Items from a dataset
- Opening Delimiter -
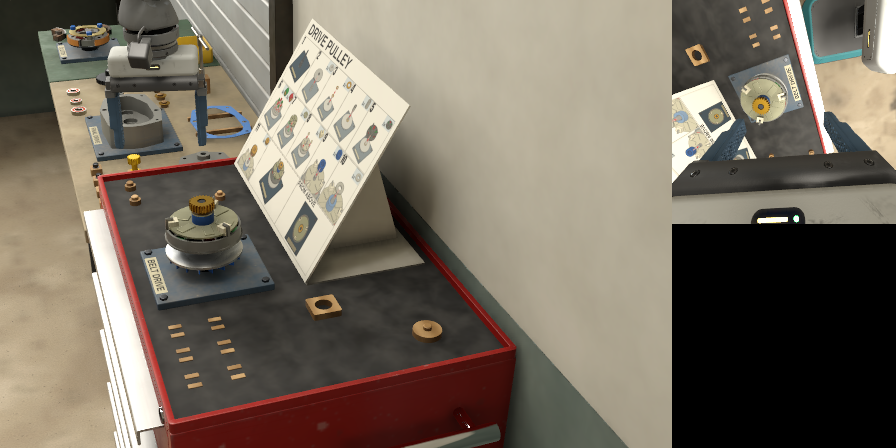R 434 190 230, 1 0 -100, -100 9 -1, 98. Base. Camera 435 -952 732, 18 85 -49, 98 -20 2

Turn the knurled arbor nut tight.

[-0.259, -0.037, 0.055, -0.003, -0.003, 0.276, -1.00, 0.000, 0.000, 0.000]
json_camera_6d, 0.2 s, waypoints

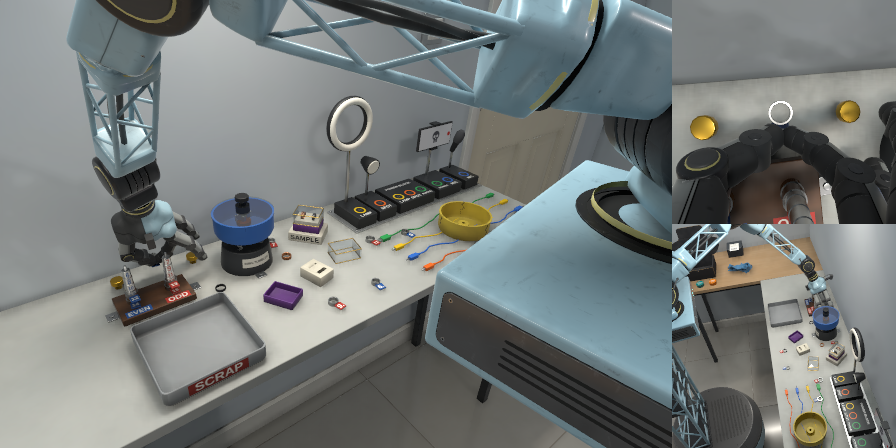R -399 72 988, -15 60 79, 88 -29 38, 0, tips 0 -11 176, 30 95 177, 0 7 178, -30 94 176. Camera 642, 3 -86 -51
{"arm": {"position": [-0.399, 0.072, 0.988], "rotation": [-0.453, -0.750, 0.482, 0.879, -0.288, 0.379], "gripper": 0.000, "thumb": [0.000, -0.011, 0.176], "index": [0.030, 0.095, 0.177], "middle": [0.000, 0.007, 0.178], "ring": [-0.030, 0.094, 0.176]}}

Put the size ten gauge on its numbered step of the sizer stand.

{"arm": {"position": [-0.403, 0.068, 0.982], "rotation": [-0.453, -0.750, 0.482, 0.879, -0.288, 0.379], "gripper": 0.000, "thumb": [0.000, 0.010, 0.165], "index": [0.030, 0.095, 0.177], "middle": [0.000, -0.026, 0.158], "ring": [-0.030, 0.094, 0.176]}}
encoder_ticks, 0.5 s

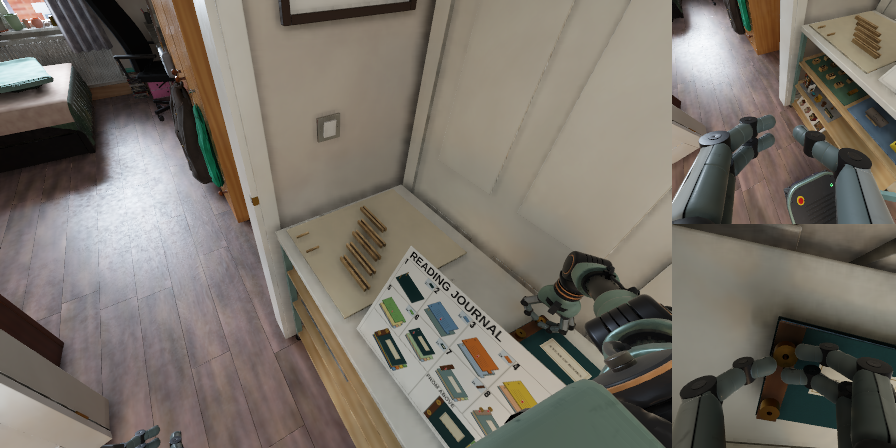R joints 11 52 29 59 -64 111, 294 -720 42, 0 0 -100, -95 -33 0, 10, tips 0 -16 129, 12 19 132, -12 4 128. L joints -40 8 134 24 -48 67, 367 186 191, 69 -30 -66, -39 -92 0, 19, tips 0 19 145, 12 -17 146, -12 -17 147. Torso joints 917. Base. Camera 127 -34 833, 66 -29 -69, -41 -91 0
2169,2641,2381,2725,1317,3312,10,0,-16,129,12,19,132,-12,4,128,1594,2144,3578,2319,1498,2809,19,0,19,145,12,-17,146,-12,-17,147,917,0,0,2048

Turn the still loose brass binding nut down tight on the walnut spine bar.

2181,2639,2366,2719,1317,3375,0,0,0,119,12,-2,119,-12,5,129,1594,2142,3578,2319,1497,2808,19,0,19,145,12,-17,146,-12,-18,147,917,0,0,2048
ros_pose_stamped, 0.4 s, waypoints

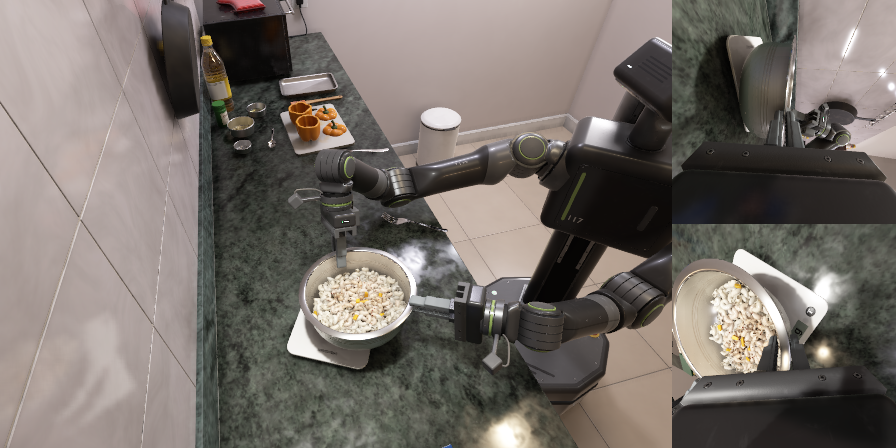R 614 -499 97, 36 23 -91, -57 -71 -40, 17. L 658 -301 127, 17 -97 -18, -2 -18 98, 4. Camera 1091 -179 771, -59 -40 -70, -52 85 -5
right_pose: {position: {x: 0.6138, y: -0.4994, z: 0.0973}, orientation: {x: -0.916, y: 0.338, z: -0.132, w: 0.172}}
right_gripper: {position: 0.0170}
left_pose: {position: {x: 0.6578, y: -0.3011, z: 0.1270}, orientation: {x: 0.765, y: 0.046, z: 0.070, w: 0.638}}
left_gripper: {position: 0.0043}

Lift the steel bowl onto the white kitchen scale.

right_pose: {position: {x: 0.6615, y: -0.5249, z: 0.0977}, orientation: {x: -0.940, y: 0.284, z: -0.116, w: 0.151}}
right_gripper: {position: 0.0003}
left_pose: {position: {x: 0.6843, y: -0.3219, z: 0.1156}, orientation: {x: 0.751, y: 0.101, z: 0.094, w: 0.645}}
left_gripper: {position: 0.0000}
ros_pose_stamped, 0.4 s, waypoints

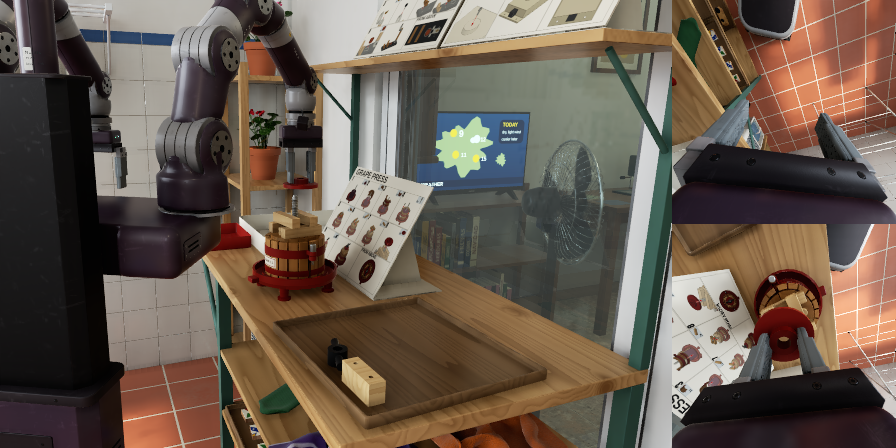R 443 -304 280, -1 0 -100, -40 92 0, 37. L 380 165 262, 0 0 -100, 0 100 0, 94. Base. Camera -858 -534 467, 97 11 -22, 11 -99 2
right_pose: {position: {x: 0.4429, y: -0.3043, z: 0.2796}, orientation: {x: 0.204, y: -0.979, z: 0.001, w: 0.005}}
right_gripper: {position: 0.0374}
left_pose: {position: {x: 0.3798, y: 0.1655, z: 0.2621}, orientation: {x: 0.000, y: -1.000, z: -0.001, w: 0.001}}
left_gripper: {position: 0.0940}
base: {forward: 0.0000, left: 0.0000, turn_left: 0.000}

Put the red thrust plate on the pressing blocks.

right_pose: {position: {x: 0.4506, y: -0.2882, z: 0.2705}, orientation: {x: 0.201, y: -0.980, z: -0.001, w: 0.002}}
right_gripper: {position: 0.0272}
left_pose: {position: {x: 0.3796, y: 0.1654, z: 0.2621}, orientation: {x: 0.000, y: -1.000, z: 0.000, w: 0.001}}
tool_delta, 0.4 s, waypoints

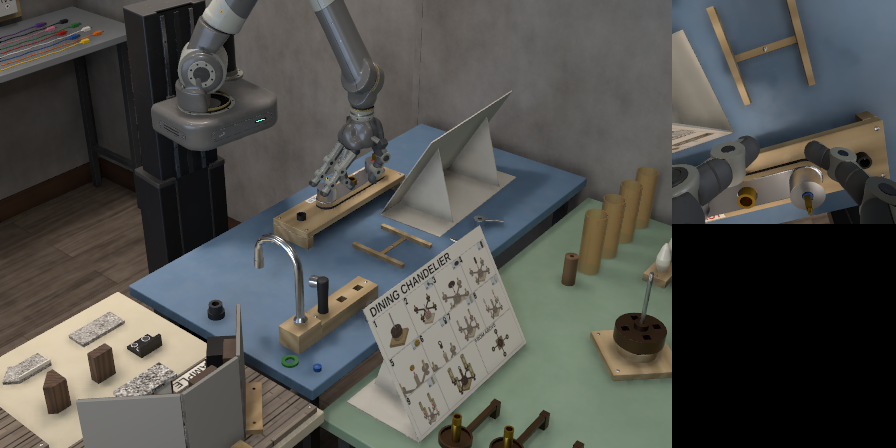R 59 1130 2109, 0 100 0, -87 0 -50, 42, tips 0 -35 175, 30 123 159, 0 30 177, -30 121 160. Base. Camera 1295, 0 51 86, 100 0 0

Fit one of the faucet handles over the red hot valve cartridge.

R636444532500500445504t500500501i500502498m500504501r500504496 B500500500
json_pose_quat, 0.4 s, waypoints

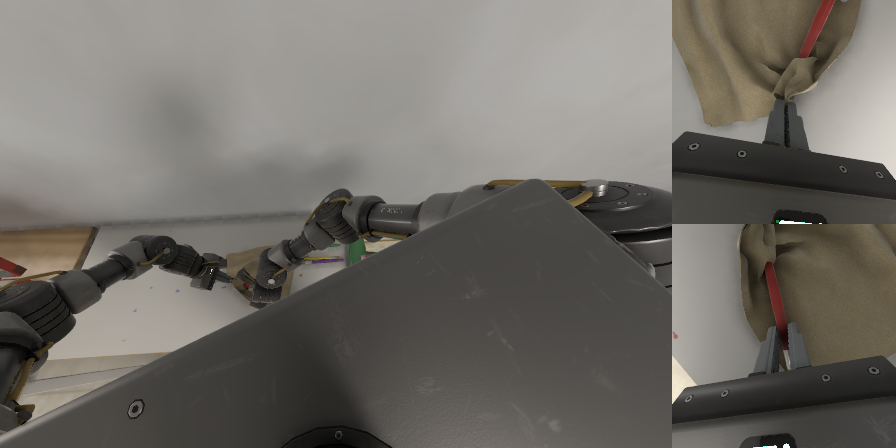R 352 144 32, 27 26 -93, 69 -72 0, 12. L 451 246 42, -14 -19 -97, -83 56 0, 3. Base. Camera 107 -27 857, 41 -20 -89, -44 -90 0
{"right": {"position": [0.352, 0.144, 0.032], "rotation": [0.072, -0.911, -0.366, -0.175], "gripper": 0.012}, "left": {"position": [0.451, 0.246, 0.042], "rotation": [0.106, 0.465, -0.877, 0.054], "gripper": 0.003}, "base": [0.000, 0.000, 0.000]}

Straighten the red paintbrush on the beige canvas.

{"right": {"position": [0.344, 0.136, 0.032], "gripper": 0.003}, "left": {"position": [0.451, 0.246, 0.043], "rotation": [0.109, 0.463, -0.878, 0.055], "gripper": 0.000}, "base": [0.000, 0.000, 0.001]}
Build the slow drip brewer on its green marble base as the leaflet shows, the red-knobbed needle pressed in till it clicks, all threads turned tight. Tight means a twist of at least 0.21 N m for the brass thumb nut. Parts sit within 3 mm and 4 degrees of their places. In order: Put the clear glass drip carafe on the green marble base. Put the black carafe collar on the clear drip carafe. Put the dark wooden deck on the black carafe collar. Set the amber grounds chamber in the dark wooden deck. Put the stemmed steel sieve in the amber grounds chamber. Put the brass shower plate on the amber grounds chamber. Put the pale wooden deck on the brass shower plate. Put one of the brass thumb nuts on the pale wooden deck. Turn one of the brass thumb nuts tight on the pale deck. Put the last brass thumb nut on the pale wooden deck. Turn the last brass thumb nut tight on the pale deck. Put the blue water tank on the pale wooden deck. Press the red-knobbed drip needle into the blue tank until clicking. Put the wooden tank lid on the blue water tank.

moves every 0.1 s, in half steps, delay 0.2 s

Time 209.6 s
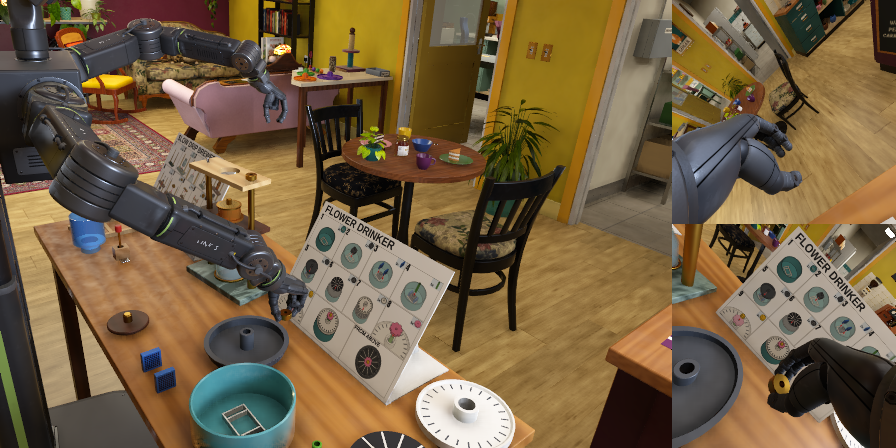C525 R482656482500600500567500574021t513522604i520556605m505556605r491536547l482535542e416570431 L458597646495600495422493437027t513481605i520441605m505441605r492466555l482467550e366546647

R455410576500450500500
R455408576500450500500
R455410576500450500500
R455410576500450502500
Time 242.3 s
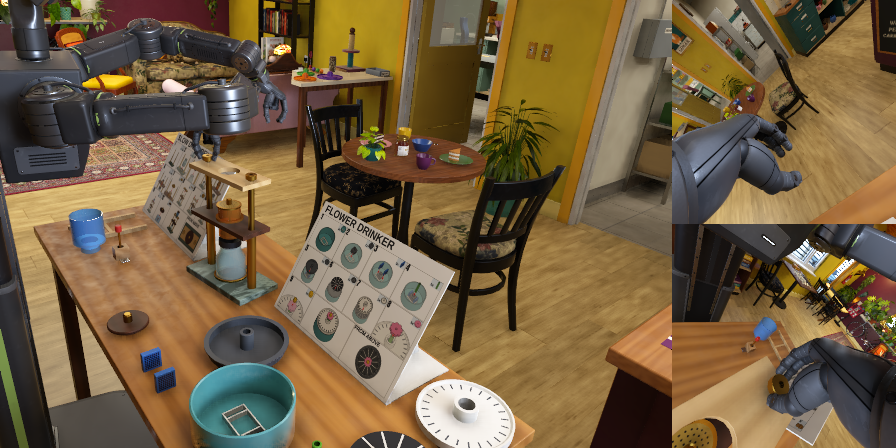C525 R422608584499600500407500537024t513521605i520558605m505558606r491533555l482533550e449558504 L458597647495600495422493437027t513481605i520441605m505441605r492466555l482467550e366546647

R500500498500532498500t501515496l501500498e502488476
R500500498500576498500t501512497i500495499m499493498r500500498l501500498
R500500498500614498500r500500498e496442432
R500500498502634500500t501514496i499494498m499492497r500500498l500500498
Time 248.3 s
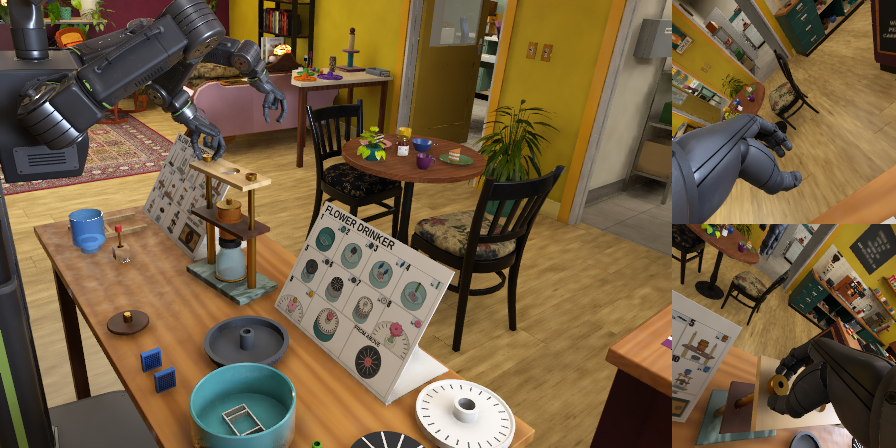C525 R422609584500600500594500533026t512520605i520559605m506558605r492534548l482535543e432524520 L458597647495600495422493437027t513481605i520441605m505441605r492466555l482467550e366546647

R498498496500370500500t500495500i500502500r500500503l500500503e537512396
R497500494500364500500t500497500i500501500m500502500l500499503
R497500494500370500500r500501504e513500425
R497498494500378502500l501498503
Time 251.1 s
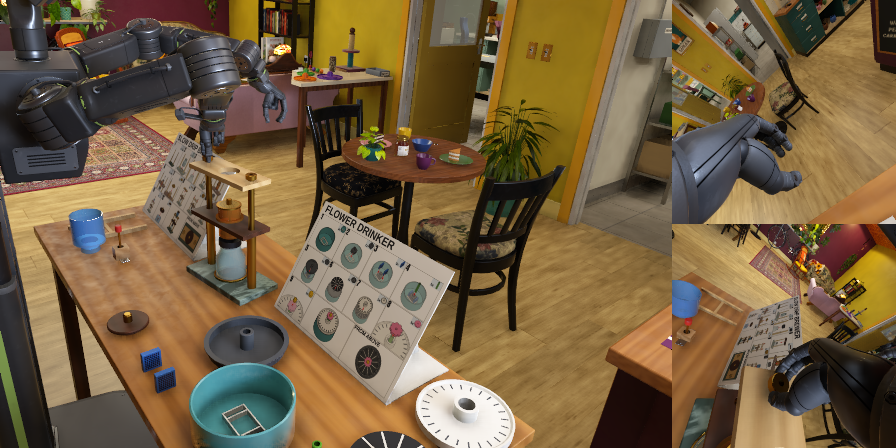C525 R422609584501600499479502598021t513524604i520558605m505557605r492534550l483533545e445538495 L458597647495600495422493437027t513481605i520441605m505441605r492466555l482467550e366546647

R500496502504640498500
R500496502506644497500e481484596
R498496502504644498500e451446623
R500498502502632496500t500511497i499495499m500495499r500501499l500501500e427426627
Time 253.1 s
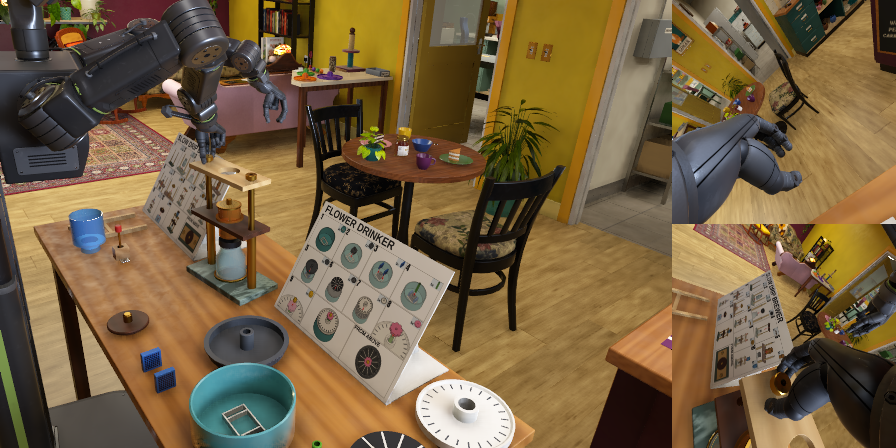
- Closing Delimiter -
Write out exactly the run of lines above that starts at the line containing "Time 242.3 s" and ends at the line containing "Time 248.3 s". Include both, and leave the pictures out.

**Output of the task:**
Time 242.3 s
C525 R422608584499600500407500537024t513521605i520558605m505558606r491533555l482533550e449558504 L458597647495600495422493437027t513481605i520441605m505441605r492466555l482467550e366546647

R500500498500532498500t501515496l501500498e502488476
R500500498500576498500t501512497i500495499m499493498r500500498l501500498
R500500498500614498500r500500498e496442432
R500500498502634500500t501514496i499494498m499492497r500500498l500500498
Time 248.3 s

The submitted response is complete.